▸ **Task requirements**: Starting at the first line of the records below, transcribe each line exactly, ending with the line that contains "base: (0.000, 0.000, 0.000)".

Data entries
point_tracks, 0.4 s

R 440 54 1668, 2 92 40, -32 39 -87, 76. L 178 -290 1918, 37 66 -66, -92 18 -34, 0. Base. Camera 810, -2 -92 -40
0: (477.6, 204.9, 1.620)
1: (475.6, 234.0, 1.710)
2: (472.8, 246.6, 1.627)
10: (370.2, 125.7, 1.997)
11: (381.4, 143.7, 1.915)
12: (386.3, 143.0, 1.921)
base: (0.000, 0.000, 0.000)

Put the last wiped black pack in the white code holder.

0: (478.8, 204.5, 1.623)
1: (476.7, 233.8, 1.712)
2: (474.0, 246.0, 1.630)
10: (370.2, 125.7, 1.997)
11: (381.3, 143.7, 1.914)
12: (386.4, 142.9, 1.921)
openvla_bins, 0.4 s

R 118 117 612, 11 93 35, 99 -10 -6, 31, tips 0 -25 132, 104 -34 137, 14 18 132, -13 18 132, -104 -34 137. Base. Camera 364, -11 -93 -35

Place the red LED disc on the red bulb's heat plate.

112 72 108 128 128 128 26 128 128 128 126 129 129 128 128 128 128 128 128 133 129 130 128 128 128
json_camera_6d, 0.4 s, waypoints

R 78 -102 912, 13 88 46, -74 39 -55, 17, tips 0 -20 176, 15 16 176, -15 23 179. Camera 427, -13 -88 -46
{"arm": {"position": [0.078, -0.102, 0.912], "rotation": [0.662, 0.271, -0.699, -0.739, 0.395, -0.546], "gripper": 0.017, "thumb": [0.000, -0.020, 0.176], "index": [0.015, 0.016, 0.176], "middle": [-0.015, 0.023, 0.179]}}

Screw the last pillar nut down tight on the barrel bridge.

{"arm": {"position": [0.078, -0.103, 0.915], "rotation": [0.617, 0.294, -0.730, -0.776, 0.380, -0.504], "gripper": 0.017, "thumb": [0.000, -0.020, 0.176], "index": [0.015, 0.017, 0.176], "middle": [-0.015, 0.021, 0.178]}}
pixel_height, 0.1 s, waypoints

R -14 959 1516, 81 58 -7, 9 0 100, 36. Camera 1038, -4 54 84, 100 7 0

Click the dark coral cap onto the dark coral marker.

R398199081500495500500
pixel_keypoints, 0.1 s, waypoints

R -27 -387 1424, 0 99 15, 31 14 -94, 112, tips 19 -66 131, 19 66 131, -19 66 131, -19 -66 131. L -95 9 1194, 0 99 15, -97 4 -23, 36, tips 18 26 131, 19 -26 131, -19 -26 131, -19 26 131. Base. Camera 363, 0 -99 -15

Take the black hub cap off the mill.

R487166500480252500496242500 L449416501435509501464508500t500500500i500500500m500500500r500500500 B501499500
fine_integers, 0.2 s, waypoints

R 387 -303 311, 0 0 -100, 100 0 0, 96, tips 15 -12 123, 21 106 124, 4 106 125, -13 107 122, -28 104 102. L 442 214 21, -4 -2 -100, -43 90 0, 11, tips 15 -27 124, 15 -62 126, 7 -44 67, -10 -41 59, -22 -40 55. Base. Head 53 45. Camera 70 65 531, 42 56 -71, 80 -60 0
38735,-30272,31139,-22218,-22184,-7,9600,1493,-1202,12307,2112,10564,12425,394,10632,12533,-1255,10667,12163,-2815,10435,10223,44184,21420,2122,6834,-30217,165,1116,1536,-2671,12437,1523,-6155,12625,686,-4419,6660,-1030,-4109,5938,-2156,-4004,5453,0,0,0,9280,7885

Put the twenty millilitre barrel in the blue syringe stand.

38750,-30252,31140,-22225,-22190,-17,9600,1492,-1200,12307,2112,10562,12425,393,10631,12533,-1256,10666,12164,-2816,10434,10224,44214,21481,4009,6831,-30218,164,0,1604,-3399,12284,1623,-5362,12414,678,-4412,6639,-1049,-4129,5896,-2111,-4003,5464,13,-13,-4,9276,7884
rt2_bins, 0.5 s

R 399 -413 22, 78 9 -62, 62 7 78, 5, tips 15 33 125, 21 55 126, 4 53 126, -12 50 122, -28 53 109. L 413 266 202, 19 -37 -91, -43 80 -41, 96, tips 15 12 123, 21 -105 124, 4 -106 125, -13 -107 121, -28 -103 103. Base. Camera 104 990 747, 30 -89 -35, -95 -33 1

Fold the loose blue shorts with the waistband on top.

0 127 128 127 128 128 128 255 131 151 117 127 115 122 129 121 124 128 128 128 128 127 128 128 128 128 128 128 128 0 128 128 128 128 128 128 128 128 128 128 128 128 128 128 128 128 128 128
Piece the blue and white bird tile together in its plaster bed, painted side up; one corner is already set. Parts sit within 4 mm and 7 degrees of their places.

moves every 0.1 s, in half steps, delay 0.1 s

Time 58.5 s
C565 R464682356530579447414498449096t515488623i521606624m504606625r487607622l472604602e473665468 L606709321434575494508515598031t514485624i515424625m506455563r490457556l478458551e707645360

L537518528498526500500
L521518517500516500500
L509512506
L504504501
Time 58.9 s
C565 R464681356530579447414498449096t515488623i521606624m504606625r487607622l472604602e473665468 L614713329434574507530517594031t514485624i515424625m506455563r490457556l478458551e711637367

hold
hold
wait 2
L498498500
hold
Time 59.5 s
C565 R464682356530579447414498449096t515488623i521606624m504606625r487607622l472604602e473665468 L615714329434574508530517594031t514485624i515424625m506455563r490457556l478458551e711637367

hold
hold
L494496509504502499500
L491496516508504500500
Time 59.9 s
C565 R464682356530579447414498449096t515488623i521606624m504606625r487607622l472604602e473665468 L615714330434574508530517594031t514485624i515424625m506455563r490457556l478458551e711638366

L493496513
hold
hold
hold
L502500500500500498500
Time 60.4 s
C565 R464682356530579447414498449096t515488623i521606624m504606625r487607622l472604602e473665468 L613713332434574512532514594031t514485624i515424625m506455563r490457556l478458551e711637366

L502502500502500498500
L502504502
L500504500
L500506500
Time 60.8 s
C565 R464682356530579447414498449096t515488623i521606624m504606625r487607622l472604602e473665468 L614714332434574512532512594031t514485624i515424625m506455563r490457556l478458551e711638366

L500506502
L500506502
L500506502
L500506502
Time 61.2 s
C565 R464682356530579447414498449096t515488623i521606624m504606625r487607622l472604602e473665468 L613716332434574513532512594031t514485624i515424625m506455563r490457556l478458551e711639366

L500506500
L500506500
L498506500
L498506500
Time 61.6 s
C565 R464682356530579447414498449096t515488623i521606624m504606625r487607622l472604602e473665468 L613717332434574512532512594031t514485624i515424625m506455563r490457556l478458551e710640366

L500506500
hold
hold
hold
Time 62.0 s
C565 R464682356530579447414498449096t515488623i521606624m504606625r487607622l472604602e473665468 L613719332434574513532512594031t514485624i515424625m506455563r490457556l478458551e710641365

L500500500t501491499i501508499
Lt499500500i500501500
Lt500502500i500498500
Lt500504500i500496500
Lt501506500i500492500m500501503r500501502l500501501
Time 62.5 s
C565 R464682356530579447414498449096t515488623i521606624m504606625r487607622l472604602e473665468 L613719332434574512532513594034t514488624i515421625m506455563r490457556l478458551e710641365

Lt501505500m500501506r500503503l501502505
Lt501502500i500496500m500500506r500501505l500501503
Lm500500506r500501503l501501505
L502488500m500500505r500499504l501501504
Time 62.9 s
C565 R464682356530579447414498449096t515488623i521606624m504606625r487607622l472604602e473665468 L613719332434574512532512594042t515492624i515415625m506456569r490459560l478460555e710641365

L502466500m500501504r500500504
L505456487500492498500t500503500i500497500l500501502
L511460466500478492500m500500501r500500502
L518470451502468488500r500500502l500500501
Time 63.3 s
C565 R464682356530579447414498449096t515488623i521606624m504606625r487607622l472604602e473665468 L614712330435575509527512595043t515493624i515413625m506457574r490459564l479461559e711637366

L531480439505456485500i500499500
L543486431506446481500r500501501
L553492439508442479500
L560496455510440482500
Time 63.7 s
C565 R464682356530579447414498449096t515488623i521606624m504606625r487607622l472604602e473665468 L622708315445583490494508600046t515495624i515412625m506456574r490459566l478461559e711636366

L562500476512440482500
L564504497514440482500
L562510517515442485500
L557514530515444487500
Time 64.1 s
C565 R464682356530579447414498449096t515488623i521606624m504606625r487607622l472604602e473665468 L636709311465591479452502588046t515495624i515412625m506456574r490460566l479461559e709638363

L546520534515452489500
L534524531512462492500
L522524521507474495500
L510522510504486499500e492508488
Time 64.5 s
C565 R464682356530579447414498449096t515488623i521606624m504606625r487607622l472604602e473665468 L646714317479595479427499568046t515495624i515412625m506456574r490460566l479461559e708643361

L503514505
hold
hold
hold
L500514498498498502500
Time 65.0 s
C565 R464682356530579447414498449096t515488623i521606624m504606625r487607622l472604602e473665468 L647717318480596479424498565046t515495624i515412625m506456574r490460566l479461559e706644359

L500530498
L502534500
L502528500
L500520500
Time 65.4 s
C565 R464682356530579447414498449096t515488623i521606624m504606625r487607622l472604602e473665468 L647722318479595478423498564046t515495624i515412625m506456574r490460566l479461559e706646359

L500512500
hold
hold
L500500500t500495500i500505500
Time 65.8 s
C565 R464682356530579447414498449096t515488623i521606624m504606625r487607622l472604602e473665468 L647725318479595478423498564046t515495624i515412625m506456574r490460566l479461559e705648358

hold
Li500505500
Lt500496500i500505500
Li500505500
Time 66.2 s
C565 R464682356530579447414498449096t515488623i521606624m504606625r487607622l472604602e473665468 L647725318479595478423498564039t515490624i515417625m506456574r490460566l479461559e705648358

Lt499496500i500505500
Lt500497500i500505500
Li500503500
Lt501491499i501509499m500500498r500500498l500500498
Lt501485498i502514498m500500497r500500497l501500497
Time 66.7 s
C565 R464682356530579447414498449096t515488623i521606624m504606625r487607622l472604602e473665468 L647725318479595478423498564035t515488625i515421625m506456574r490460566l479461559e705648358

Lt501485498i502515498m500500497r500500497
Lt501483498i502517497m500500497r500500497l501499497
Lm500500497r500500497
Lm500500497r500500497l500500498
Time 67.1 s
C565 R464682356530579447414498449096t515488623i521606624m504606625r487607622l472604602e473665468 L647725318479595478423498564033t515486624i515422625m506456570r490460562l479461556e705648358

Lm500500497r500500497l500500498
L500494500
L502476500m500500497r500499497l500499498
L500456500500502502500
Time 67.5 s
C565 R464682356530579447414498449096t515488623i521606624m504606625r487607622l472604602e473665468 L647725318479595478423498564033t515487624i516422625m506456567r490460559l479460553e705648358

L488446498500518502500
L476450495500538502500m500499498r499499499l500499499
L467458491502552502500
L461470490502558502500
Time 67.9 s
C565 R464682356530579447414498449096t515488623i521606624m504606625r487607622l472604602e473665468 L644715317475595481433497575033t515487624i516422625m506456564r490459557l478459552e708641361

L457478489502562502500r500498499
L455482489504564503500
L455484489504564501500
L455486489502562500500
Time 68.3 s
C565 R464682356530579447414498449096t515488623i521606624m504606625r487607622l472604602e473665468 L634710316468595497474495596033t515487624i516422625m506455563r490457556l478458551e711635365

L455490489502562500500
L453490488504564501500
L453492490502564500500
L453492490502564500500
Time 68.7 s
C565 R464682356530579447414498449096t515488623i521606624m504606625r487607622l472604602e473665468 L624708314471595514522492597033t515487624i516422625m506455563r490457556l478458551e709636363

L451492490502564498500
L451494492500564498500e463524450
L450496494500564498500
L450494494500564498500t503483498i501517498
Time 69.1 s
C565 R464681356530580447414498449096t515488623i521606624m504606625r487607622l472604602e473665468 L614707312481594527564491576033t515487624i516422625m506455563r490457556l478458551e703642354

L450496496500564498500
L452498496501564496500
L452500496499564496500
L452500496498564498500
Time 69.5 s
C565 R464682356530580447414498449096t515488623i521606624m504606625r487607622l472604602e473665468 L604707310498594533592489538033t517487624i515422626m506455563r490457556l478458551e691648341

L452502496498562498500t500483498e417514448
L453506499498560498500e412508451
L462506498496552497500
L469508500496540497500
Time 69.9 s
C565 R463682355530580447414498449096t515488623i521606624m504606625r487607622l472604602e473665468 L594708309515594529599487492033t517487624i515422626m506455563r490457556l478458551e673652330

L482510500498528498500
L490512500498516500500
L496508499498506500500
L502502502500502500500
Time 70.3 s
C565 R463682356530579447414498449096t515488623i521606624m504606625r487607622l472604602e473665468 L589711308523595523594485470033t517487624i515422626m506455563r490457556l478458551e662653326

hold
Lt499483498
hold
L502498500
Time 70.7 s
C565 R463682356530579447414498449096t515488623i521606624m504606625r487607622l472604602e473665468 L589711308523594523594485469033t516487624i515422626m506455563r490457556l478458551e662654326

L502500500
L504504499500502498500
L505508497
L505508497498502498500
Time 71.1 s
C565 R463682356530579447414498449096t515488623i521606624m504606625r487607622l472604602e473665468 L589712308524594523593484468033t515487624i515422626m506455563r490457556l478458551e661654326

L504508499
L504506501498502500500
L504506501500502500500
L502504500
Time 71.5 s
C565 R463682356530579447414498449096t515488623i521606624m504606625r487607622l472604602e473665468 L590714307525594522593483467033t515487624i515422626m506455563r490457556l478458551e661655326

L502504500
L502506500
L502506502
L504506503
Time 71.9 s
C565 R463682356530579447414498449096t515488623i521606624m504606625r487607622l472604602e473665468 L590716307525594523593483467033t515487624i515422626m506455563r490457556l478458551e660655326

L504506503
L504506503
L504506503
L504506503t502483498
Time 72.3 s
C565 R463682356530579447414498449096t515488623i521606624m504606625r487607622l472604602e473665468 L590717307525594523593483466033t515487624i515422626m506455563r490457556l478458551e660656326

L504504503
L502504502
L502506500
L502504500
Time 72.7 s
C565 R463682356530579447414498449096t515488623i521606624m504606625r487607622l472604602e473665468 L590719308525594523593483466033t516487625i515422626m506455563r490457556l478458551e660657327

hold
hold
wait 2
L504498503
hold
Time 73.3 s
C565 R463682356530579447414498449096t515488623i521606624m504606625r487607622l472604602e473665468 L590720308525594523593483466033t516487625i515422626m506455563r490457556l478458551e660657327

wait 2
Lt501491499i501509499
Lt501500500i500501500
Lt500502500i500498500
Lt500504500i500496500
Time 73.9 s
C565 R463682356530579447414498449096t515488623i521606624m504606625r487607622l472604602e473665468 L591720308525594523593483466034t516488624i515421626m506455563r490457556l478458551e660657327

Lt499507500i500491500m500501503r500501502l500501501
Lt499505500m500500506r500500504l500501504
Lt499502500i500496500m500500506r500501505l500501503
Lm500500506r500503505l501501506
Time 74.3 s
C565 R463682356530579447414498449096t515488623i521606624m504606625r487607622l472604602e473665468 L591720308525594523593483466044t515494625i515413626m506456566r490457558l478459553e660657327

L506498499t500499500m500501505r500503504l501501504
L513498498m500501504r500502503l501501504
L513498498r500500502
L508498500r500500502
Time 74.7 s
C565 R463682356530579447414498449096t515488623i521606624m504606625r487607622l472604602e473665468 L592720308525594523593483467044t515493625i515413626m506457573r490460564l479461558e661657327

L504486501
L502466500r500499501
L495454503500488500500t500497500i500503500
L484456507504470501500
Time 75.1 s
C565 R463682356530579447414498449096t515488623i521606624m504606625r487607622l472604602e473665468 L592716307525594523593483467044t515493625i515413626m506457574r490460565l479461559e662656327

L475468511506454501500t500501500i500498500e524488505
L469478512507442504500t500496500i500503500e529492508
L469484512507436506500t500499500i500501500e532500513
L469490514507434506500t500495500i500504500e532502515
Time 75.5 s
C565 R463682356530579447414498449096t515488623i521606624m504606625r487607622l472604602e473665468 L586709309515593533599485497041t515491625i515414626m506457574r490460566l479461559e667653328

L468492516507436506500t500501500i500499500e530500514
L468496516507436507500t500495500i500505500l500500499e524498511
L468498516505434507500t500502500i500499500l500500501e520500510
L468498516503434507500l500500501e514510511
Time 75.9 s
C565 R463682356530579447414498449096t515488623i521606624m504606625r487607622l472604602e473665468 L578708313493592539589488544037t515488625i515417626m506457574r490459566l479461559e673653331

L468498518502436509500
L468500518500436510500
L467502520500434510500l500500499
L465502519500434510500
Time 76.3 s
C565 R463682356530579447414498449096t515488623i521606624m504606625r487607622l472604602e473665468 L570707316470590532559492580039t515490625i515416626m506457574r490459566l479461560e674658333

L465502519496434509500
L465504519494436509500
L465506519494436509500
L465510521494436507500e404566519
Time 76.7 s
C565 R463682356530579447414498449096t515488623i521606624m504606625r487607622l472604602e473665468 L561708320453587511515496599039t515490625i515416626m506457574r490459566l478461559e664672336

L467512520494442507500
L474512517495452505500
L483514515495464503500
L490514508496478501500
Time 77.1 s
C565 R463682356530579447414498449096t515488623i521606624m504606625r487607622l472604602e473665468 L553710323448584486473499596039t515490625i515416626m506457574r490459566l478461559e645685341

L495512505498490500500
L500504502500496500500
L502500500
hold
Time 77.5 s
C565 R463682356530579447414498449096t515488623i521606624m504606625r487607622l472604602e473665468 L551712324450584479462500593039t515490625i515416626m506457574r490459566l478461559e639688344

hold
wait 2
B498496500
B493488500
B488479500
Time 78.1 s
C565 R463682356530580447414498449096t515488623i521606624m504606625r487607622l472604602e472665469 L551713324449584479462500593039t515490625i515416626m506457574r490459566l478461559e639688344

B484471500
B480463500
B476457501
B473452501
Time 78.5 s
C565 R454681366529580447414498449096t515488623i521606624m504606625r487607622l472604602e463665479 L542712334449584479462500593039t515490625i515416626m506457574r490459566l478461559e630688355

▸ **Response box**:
point_tracks, 0.4 s

R 440 54 1668, 2 92 40, -32 39 -87, 76. L 178 -290 1918, 37 66 -66, -92 18 -34, 0. Base. Camera 810, -2 -92 -40
0: (477.6, 204.9, 1.620)
1: (475.6, 234.0, 1.710)
2: (472.8, 246.6, 1.627)
10: (370.2, 125.7, 1.997)
11: (381.4, 143.7, 1.915)
12: (386.3, 143.0, 1.921)
base: (0.000, 0.000, 0.000)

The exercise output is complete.